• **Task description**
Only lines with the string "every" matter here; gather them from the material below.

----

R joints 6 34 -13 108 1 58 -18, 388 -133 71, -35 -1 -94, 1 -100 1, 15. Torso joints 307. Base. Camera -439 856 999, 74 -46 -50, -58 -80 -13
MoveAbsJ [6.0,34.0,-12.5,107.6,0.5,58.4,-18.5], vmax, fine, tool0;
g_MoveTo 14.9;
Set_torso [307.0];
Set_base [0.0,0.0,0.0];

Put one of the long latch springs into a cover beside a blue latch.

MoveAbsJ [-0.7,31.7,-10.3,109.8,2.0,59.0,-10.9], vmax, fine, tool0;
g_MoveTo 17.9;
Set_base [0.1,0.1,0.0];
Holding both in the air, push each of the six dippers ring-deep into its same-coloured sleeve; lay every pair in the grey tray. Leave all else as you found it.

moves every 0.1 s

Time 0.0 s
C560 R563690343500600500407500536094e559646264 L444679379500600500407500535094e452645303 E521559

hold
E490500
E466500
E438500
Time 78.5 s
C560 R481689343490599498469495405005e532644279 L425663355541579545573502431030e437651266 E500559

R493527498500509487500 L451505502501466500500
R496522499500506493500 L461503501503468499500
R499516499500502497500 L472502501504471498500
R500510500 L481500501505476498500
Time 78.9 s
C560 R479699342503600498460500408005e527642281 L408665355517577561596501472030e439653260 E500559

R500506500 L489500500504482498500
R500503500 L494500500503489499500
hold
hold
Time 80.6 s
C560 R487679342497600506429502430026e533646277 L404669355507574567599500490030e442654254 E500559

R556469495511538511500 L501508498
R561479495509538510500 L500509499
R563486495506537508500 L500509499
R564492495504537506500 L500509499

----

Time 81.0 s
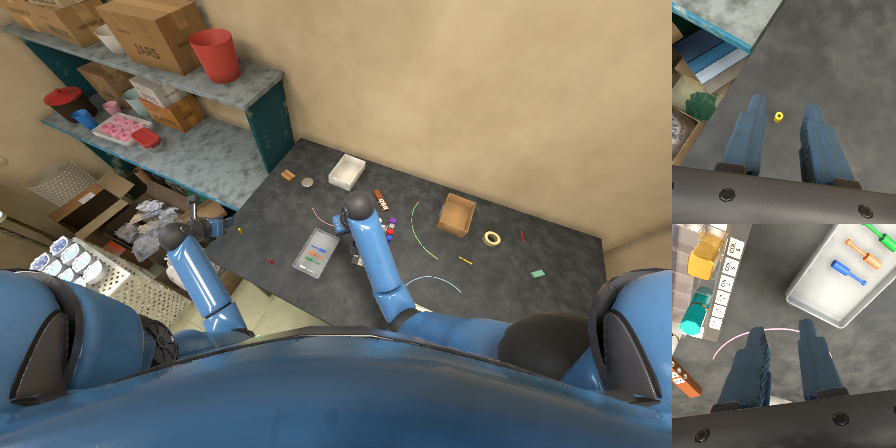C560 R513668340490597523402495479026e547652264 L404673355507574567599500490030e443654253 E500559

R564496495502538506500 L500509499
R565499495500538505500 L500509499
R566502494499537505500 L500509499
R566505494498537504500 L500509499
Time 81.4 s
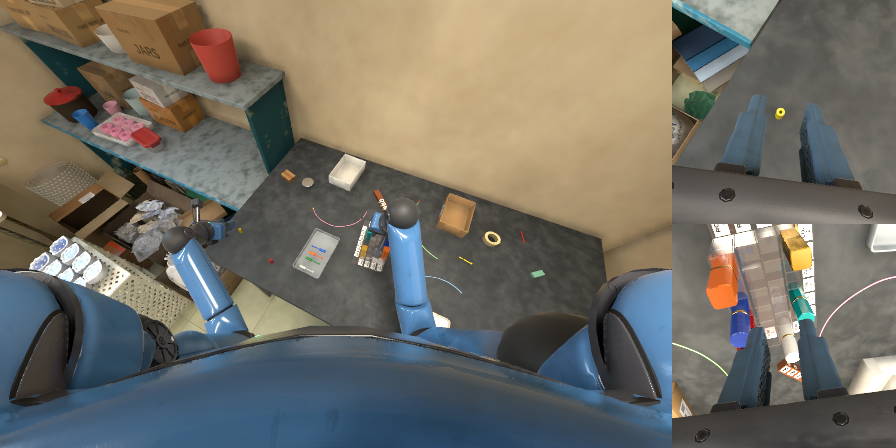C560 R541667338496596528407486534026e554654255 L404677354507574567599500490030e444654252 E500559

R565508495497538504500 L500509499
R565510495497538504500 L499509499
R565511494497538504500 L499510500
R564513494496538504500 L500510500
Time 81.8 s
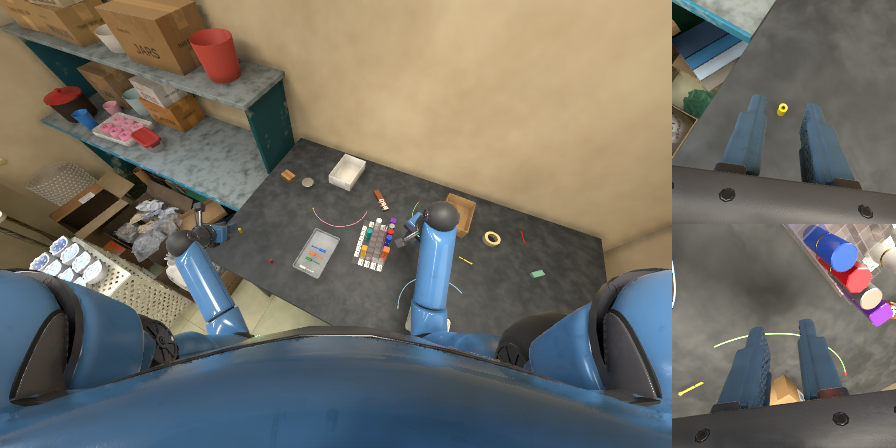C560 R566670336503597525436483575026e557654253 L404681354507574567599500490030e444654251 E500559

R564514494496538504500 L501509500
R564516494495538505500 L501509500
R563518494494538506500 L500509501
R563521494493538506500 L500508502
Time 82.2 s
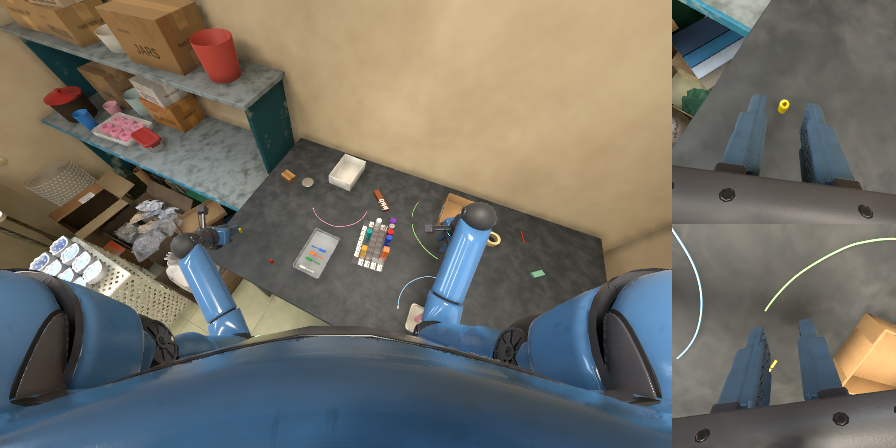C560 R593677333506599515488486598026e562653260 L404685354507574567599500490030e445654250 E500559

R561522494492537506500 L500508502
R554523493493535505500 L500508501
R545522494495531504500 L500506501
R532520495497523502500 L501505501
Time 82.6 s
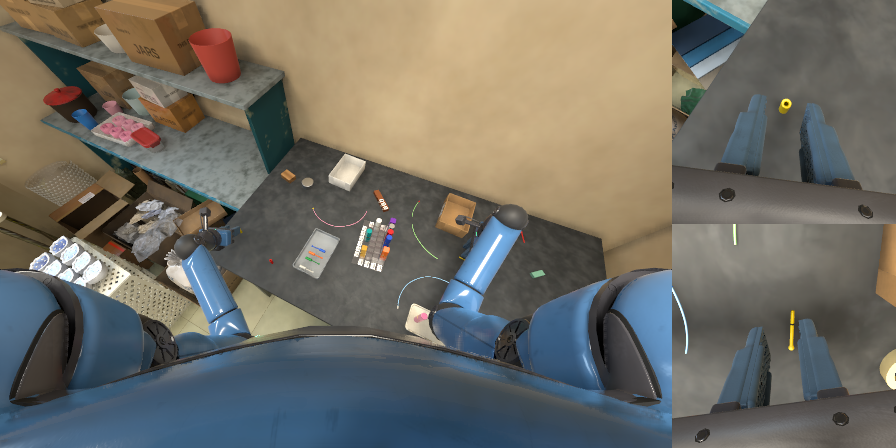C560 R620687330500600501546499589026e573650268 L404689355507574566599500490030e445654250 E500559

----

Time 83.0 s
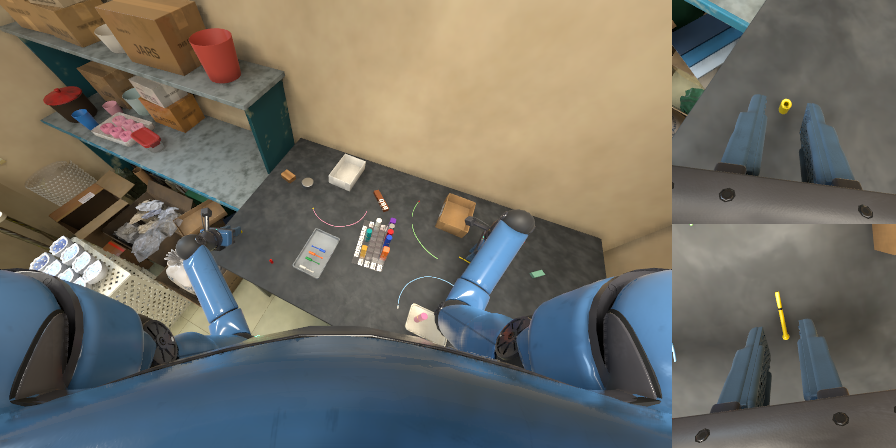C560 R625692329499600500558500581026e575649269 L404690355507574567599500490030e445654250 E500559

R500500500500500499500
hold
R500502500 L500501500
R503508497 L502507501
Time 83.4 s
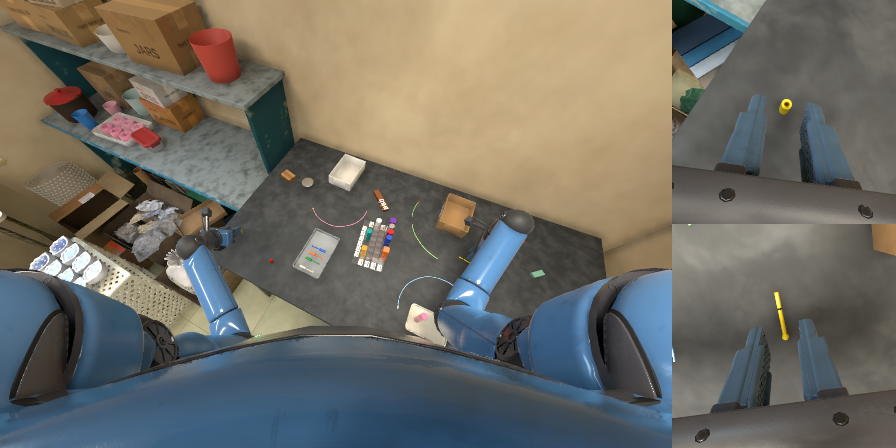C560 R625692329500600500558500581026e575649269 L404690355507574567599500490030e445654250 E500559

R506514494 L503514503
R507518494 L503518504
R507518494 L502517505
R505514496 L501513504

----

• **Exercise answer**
Holding both in the air, push each of the six dippers ring-deep into its same-coloured sleeve; lay every pair in the grey tray. Leave all else as you found it.
moves every 0.1 s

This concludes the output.